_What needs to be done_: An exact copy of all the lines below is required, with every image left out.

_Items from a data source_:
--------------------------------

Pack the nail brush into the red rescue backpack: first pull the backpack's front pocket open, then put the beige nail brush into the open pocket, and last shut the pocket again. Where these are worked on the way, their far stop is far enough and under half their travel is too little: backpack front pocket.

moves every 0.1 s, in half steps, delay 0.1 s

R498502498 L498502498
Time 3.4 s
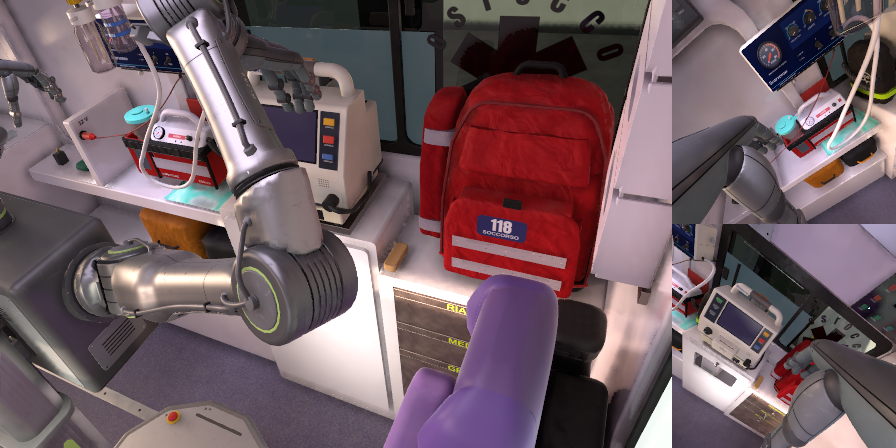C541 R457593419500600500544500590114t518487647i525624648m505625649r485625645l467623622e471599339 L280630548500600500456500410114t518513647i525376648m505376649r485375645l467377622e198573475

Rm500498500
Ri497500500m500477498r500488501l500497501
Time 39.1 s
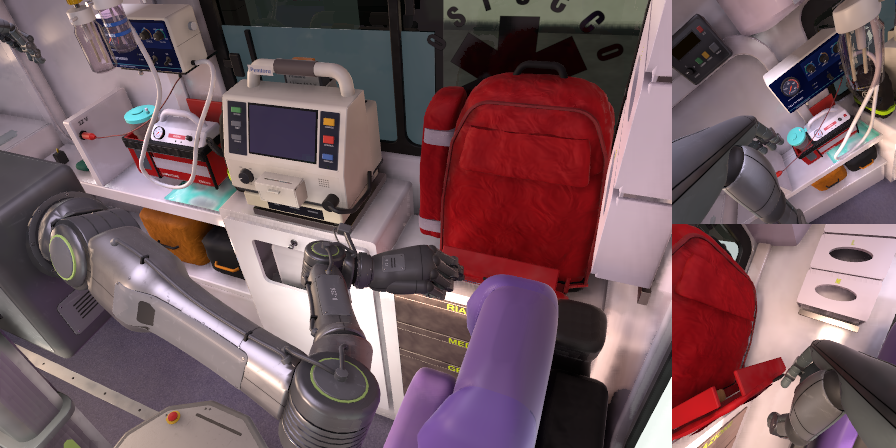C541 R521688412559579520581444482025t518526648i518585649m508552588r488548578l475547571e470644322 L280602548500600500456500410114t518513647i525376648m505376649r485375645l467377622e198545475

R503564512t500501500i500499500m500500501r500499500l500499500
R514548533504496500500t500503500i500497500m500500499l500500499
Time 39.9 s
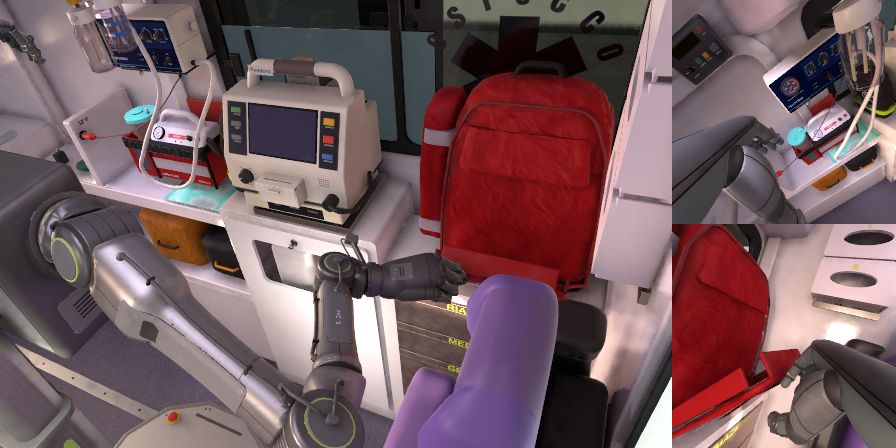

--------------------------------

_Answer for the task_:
Pack the nail brush into the red rescue backpack: first pull the backpack's front pocket open, then put the beige nail brush into the open pocket, and last shut the pocket again. Where these are worked on the way, their far stop is far enough and under half their travel is too little: backpack front pocket.

moves every 0.1 s, in half steps, delay 0.1 s

R498502498 L498502498
Time 3.4 s
C541 R457593419500600500544500590114t518487647i525624648m505625649r485625645l467623622e471599339 L280630548500600500456500410114t518513647i525376648m505376649r485375645l467377622e198573475

Rm500498500
Ri497500500m500477498r500488501l500497501
Time 39.1 s
C541 R521688412559579520581444482025t518526648i518585649m508552588r488548578l475547571e470644322 L280602548500600500456500410114t518513647i525376648m505376649r485375645l467377622e198545475

R503564512t500501500i500499500m500500501r500499500l500499500
R514548533504496500500t500503500i500497500m500500499l500500499
Time 39.9 s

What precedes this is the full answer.